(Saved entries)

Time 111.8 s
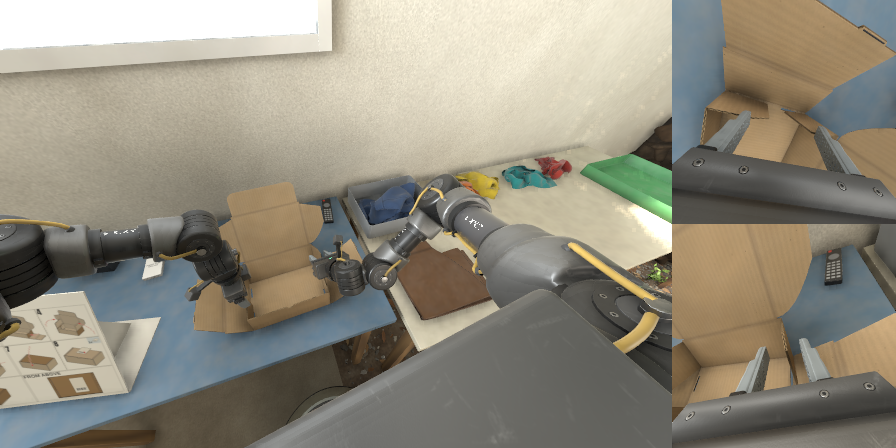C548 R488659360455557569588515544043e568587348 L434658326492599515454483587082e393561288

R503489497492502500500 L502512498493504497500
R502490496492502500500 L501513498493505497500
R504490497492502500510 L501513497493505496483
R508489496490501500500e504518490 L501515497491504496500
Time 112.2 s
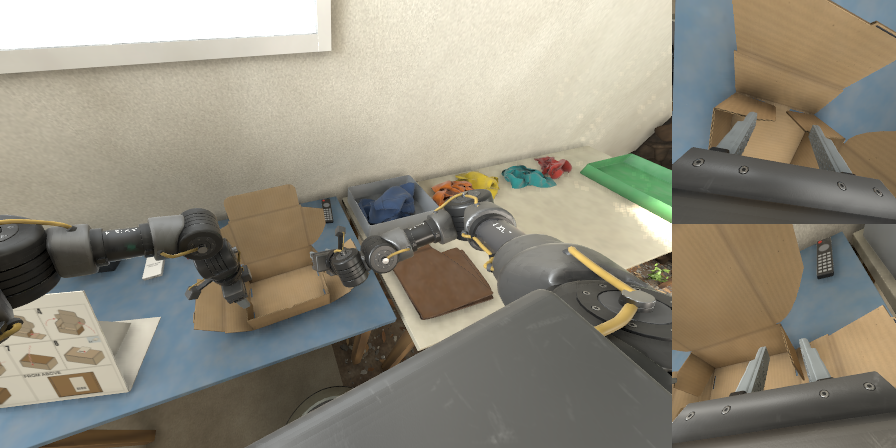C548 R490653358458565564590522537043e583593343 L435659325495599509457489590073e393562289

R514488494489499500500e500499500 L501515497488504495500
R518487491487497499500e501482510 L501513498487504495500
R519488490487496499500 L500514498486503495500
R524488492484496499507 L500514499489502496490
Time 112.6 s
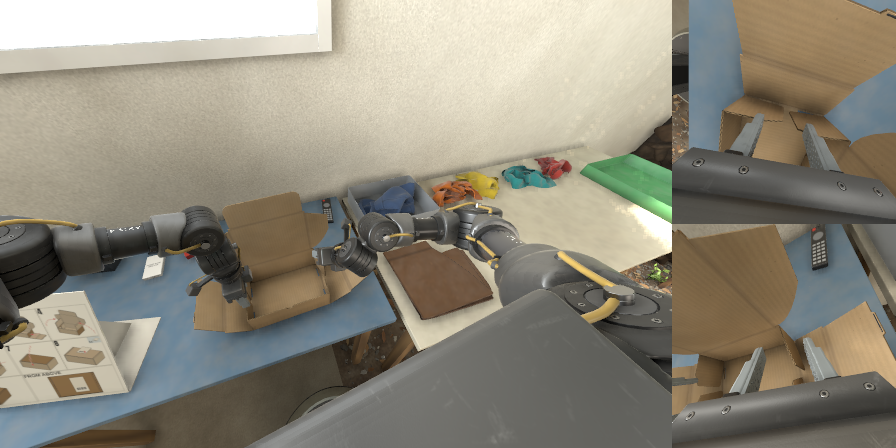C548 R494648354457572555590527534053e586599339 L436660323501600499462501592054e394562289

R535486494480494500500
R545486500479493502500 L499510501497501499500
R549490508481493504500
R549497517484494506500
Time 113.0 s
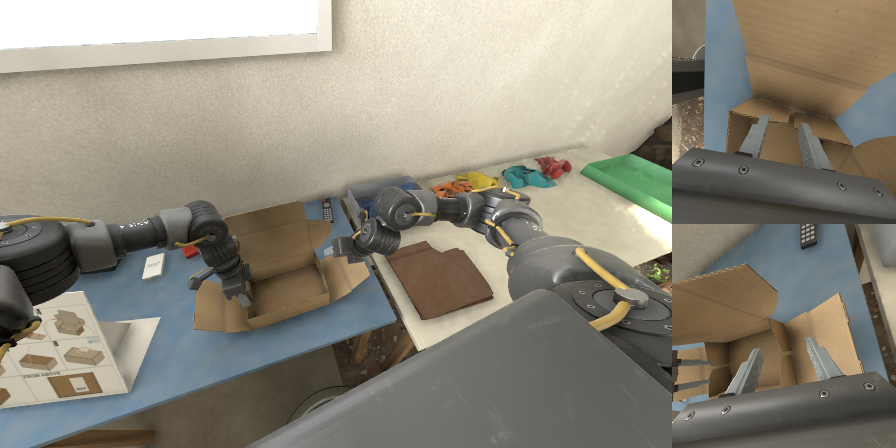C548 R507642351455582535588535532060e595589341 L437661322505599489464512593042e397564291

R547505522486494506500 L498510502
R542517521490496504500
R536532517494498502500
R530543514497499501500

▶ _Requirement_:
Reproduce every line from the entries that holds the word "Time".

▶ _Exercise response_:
Time 111.8 s
Time 112.2 s
Time 112.6 s
Time 113.0 s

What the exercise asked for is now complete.